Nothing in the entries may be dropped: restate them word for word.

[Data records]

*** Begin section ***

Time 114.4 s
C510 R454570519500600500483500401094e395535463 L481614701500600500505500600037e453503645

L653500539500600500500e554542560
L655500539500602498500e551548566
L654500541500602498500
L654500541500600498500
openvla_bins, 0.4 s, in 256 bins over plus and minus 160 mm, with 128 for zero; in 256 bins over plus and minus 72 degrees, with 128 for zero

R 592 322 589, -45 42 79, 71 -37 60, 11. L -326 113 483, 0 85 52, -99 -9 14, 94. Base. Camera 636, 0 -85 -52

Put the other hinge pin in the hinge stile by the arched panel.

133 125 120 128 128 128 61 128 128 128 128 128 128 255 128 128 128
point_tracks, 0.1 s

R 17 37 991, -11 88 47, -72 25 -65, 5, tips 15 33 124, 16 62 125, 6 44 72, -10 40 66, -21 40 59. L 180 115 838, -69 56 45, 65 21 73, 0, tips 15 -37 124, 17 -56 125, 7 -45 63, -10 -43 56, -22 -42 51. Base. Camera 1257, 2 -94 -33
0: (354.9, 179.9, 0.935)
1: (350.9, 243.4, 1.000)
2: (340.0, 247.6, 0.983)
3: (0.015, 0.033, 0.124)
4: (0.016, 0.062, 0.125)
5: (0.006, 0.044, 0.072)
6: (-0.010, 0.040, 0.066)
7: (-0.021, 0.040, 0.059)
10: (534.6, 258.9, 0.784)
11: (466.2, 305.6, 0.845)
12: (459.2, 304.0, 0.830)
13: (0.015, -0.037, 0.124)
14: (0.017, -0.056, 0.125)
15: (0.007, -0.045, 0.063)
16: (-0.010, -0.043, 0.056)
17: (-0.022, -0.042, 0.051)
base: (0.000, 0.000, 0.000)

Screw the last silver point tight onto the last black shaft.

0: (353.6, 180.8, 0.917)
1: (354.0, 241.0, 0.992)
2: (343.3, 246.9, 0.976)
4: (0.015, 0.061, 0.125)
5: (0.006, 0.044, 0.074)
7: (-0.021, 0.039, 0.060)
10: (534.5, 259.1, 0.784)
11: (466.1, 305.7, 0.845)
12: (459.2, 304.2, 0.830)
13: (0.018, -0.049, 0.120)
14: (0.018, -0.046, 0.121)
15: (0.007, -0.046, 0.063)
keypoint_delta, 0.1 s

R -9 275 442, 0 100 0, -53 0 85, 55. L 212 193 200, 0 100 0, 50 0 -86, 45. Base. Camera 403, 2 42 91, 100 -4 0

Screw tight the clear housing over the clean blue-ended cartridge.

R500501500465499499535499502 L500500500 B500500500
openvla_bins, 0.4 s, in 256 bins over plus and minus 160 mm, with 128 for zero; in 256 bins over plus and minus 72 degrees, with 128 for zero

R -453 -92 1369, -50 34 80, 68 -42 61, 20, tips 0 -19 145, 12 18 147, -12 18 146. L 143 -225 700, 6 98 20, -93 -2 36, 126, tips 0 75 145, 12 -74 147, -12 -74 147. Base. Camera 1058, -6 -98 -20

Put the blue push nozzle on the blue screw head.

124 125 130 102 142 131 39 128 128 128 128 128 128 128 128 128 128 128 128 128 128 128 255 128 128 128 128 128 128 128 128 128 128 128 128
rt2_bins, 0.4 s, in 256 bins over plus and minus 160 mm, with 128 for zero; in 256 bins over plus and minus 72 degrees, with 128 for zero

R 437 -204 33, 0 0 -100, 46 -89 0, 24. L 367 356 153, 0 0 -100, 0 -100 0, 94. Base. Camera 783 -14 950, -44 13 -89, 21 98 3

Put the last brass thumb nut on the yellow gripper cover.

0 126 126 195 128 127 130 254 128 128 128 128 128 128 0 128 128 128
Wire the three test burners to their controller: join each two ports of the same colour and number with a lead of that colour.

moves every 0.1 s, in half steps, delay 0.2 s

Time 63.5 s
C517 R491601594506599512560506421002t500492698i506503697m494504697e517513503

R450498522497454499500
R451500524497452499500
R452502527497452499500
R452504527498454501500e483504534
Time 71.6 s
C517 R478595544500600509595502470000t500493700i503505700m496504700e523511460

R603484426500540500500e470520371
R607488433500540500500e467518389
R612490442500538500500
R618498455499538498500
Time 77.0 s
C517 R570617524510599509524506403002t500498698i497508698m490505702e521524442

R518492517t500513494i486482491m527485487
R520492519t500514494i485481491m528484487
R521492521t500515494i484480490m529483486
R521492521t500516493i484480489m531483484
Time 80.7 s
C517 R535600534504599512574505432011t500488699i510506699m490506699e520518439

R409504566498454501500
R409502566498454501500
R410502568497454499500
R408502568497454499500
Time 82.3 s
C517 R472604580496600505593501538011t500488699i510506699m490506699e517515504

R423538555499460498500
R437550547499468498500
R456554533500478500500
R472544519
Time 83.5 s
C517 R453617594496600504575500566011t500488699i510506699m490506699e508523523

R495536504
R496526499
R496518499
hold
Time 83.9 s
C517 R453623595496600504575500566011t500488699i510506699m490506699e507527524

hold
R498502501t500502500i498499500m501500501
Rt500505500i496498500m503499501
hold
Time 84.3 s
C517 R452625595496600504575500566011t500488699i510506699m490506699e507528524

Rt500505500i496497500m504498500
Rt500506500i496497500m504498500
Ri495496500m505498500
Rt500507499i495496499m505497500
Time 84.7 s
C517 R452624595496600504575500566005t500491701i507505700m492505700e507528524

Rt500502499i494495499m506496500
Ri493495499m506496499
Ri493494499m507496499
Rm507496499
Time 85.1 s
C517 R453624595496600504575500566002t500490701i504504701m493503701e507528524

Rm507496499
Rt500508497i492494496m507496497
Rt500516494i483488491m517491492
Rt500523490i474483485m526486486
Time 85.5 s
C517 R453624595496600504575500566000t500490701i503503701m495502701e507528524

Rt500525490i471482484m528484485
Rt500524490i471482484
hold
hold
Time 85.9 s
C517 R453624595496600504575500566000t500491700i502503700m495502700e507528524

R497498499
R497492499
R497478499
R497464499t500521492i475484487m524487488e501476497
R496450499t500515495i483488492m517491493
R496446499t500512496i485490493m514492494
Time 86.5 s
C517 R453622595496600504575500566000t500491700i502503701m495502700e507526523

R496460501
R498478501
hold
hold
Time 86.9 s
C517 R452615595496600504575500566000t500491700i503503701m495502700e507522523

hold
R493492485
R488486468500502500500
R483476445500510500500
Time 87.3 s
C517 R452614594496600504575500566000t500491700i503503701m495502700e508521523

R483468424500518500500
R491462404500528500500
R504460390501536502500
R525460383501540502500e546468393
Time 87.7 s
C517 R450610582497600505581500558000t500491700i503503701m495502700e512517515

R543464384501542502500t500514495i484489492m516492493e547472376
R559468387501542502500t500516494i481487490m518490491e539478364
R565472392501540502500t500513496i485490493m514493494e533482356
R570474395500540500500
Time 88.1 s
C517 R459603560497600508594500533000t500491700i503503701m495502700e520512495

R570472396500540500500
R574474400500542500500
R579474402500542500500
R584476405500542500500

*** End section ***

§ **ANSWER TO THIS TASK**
Time 114.4 s
C510 R454570519500600500483500401094e395535463 L481614701500600500505500600037e453503645

L653500539500600500500e554542560
L655500539500602498500e551548566
L654500541500602498500
L654500541500600498500
openvla_bins, 0.4 s, in 256 bins over plus and minus 160 mm, with 128 for zero; in 256 bins over plus and minus 72 degrees, with 128 for zero

R 592 322 589, -45 42 79, 71 -37 60, 11. L -326 113 483, 0 85 52, -99 -9 14, 94. Base. Camera 636, 0 -85 -52

Put the other hinge pin in the hinge stile by the arched panel.

133 125 120 128 128 128 61 128 128 128 128 128 128 255 128 128 128
point_tracks, 0.1 s

R 17 37 991, -11 88 47, -72 25 -65, 5, tips 15 33 124, 16 62 125, 6 44 72, -10 40 66, -21 40 59. L 180 115 838, -69 56 45, 65 21 73, 0, tips 15 -37 124, 17 -56 125, 7 -45 63, -10 -43 56, -22 -42 51. Base. Camera 1257, 2 -94 -33
0: (354.9, 179.9, 0.935)
1: (350.9, 243.4, 1.000)
2: (340.0, 247.6, 0.983)
3: (0.015, 0.033, 0.124)
4: (0.016, 0.062, 0.125)
5: (0.006, 0.044, 0.072)
6: (-0.010, 0.040, 0.066)
7: (-0.021, 0.040, 0.059)
10: (534.6, 258.9, 0.784)
11: (466.2, 305.6, 0.845)
12: (459.2, 304.0, 0.830)
13: (0.015, -0.037, 0.124)
14: (0.017, -0.056, 0.125)
15: (0.007, -0.045, 0.063)
16: (-0.010, -0.043, 0.056)
17: (-0.022, -0.042, 0.051)
base: (0.000, 0.000, 0.000)

Screw the last silver point tight onto the last black shaft.

0: (353.6, 180.8, 0.917)
1: (354.0, 241.0, 0.992)
2: (343.3, 246.9, 0.976)
4: (0.015, 0.061, 0.125)
5: (0.006, 0.044, 0.074)
7: (-0.021, 0.039, 0.060)
10: (534.5, 259.1, 0.784)
11: (466.1, 305.7, 0.845)
12: (459.2, 304.2, 0.830)
13: (0.018, -0.049, 0.120)
14: (0.018, -0.046, 0.121)
15: (0.007, -0.046, 0.063)
keypoint_delta, 0.1 s

R -9 275 442, 0 100 0, -53 0 85, 55. L 212 193 200, 0 100 0, 50 0 -86, 45. Base. Camera 403, 2 42 91, 100 -4 0

Screw tight the clear housing over the clean blue-ended cartridge.

R500501500465499499535499502 L500500500 B500500500
openvla_bins, 0.4 s, in 256 bins over plus and minus 160 mm, with 128 for zero; in 256 bins over plus and minus 72 degrees, with 128 for zero

R -453 -92 1369, -50 34 80, 68 -42 61, 20, tips 0 -19 145, 12 18 147, -12 18 146. L 143 -225 700, 6 98 20, -93 -2 36, 126, tips 0 75 145, 12 -74 147, -12 -74 147. Base. Camera 1058, -6 -98 -20

Put the blue push nozzle on the blue screw head.

124 125 130 102 142 131 39 128 128 128 128 128 128 128 128 128 128 128 128 128 128 128 255 128 128 128 128 128 128 128 128 128 128 128 128
rt2_bins, 0.4 s, in 256 bins over plus and minus 160 mm, with 128 for zero; in 256 bins over plus and minus 72 degrees, with 128 for zero

R 437 -204 33, 0 0 -100, 46 -89 0, 24. L 367 356 153, 0 0 -100, 0 -100 0, 94. Base. Camera 783 -14 950, -44 13 -89, 21 98 3

Put the last brass thumb nut on the yellow gripper cover.

0 126 126 195 128 127 130 254 128 128 128 128 128 128 0 128 128 128
Wire the three test burners to their controller: join each two ports of the same colour and number with a lead of that colour.

moves every 0.1 s, in half steps, delay 0.2 s

Time 63.5 s
C517 R491601594506599512560506421002t500492698i506503697m494504697e517513503

R450498522497454499500
R451500524497452499500
R452502527497452499500
R452504527498454501500e483504534
Time 71.6 s
C517 R478595544500600509595502470000t500493700i503505700m496504700e523511460

R603484426500540500500e470520371
R607488433500540500500e467518389
R612490442500538500500
R618498455499538498500
Time 77.0 s
C517 R570617524510599509524506403002t500498698i497508698m490505702e521524442

R518492517t500513494i486482491m527485487
R520492519t500514494i485481491m528484487
R521492521t500515494i484480490m529483486
R521492521t500516493i484480489m531483484
Time 80.7 s
C517 R535600534504599512574505432011t500488699i510506699m490506699e520518439

R409504566498454501500
R409502566498454501500
R410502568497454499500
R408502568497454499500
Time 82.3 s
C517 R472604580496600505593501538011t500488699i510506699m490506699e517515504

R423538555499460498500
R437550547499468498500
R456554533500478500500
R472544519
Time 83.5 s
C517 R453617594496600504575500566011t500488699i510506699m490506699e508523523

R495536504
R496526499
R496518499
hold
Time 83.9 s
C517 R453623595496600504575500566011t500488699i510506699m490506699e507527524

hold
R498502501t500502500i498499500m501500501
Rt500505500i496498500m503499501
hold
Time 84.3 s
C517 R452625595496600504575500566011t500488699i510506699m490506699e507528524

Rt500505500i496497500m504498500
Rt500506500i496497500m504498500
Ri495496500m505498500
Rt500507499i495496499m505497500
Time 84.7 s
C517 R452624595496600504575500566005t500491701i507505700m492505700e507528524

Rt500502499i494495499m506496500
Ri493495499m506496499
Ri493494499m507496499
Rm507496499
Time 85.1 s
C517 R453624595496600504575500566002t500490701i504504701m493503701e507528524

Rm507496499
Rt500508497i492494496m507496497
Rt500516494i483488491m517491492
Rt500523490i474483485m526486486
Time 85.5 s
C517 R453624595496600504575500566000t500490701i503503701m495502701e507528524

Rt500525490i471482484m528484485
Rt500524490i471482484
hold
hold
Time 85.9 s
C517 R453624595496600504575500566000t500491700i502503700m495502700e507528524

R497498499
R497492499
R497478499
R497464499t500521492i475484487m524487488e501476497
R496450499t500515495i483488492m517491493
R496446499t500512496i485490493m514492494
Time 86.5 s
C517 R453622595496600504575500566000t500491700i502503701m495502700e507526523

R496460501
R498478501
hold
hold
Time 86.9 s
C517 R452615595496600504575500566000t500491700i503503701m495502700e507522523

hold
R493492485
R488486468500502500500
R483476445500510500500
Time 87.3 s
C517 R452614594496600504575500566000t500491700i503503701m495502700e508521523

R483468424500518500500
R491462404500528500500
R504460390501536502500
R525460383501540502500e546468393
Time 87.7 s
C517 R450610582497600505581500558000t500491700i503503701m495502700e512517515

R543464384501542502500t500514495i484489492m516492493e547472376
R559468387501542502500t500516494i481487490m518490491e539478364
R565472392501540502500t500513496i485490493m514493494e533482356
R570474395500540500500
Time 88.1 s
C517 R459603560497600508594500533000t500491700i503503701m495502700e520512495

R570472396500540500500
R574474400500542500500
R579474402500542500500
R584476405500542500500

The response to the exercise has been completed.